Cross-Cultural Influences in Modern Times

Western influence on Chinese art has been evident since the late 17th cent., but was not of major significance until comparatively recent times. The 19th cent. produced no major Chinese masters but many competent traditionalists. Early 20th-century artists copied Western styles without real comprehension, and attempts to combine them with Chinese subject matter were largely unsuccessful. The influence of Chinese art upon other cultures has been profound. It has extended to the Muslim countries and, since the 14th cent., has affected the art of Western Europe as well.

Art under Communism

After the Communists came to power in 1949 the graphic arts useful to political propaganda were encouraged, and Western influence in the arts was strictly discouraged. Within the limits of government restrictions two painters, Li K'o-jan and Ch'eng Shih-fa, have produced works of considerable individuality. Chinese artists working outside China, including Tseng Yu-ho in Hawaii, C. C. Wang in New York, and Chao Wu-chi in France, have produced abstract works based on calligraphy that reveal some Western influence.

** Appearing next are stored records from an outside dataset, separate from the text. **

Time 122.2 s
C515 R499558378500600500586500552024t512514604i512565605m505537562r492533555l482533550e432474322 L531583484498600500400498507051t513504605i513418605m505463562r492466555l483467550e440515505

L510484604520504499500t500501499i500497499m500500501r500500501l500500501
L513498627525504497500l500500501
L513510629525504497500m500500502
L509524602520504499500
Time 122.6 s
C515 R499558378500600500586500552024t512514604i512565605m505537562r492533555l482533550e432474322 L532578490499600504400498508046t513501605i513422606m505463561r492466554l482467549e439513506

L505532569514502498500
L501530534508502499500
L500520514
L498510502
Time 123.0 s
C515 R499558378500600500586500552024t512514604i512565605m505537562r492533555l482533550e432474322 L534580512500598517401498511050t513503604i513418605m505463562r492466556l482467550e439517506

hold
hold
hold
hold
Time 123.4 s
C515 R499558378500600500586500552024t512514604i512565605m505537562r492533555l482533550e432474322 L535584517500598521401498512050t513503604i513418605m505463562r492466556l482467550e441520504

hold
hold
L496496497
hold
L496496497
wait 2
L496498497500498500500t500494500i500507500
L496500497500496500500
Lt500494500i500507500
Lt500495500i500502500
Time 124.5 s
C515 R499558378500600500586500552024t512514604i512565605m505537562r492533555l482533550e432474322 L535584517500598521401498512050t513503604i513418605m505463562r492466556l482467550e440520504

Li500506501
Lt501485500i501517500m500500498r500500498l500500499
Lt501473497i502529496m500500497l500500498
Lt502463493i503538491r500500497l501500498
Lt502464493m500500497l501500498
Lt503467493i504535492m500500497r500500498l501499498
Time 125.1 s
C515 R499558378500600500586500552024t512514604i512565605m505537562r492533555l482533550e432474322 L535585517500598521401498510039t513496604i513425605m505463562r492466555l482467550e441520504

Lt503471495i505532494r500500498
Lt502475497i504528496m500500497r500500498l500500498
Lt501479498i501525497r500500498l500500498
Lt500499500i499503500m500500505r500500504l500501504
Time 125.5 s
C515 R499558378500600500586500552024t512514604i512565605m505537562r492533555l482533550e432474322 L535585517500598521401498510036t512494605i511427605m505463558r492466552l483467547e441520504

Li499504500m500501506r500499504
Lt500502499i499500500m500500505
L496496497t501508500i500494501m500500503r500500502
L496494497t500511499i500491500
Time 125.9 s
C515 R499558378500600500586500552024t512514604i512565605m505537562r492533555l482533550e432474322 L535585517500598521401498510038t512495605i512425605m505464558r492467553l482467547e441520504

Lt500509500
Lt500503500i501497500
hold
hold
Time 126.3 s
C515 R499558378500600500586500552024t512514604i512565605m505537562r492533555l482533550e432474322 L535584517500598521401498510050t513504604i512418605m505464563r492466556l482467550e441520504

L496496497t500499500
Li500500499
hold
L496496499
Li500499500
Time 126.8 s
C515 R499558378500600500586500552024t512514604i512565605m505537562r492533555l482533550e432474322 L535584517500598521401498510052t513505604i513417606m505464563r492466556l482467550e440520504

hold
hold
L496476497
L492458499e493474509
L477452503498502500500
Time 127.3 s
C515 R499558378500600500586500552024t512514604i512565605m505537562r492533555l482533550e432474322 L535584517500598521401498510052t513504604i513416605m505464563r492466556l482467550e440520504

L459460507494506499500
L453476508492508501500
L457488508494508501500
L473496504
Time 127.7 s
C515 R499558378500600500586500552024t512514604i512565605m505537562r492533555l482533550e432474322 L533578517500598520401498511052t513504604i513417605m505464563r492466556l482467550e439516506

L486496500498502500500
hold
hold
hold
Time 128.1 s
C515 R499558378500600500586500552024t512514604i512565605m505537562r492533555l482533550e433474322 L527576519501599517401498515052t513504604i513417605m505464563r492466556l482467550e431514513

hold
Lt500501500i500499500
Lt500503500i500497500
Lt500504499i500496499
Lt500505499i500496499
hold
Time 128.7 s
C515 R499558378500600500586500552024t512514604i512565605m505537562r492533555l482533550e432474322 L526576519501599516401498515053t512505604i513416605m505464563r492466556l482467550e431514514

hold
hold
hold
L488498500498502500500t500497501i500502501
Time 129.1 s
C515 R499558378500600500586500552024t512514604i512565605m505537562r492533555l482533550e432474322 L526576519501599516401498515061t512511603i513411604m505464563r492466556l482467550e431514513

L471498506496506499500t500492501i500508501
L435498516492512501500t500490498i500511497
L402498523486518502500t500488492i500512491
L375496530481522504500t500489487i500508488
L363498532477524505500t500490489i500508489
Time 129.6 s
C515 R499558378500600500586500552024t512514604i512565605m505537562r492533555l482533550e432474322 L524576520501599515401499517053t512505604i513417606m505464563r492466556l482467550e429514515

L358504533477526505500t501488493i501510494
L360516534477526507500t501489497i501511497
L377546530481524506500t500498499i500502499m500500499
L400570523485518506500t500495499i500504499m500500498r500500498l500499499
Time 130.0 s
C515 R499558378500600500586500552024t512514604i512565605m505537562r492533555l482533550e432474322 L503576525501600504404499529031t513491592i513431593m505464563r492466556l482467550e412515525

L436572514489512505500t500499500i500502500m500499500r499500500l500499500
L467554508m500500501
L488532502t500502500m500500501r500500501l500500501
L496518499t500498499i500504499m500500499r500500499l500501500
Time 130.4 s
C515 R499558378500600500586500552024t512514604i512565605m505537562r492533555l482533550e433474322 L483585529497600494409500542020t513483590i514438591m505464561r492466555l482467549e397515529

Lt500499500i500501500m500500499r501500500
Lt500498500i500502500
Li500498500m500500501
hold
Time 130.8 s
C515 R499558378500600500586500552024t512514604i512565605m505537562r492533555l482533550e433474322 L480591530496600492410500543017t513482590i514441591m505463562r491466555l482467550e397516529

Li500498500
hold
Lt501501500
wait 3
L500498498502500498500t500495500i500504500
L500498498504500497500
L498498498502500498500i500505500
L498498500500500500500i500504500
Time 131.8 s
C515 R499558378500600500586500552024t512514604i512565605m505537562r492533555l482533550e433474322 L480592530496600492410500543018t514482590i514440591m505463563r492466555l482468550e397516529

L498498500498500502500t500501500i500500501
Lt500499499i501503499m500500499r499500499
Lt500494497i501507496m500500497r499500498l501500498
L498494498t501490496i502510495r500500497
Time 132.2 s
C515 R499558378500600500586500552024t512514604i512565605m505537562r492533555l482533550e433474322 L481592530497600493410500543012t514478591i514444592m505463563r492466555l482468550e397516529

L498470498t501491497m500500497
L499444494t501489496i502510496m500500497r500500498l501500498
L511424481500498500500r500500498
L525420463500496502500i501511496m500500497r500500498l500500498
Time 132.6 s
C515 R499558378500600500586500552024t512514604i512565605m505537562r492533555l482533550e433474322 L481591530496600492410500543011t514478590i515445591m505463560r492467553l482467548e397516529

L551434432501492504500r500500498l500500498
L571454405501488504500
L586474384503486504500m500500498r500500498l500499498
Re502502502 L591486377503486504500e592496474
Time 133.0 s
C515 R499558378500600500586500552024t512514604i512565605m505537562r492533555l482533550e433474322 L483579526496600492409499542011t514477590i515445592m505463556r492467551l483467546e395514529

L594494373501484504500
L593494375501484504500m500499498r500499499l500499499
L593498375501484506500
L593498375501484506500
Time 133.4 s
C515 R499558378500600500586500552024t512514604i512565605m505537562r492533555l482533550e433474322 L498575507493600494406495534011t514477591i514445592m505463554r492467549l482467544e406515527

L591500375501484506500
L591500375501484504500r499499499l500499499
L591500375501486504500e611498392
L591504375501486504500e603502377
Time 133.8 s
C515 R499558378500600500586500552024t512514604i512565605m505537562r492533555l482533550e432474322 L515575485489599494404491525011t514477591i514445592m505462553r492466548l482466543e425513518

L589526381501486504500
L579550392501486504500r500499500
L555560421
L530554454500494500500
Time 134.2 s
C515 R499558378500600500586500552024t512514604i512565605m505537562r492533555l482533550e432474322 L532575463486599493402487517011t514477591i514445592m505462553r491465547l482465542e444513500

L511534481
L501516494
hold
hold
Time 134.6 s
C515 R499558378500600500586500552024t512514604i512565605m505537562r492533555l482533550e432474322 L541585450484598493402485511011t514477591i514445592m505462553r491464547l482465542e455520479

See L. Sickman and A. Soper, The Art and Architecture of China (1956); O. Sirén, Chinese Painting (7 vol., 1956–58); J. Cahill, The Art of Southern Sung China (1979) and The Distant Mountains: Chinese Painting of the Late Ming Dynasty, 1570–1644 (1982); W. C. Fong, Beyond Representation (1992); M. Chiu, Art and China's Revolution (2008); M. Sullivan, The Arts of China (5th ed., rev. and expanded, 2008); C. Clunas, Art in China (2009) and Chinese Painting and Its Audience (2017); Wu Hung et al., ed., Contemporary Chinese Art (2010); Lü Peng, A History of Art in 20th Century China (tr. 2010); J. C. Y. Watt, ed., The World of Khubilai Khan: Chinese Art in the Yuan Dynasty (2010); Gao Minglu, Total Modernity and the Avant-Garde in Twentieth Century Chinese Art (2011).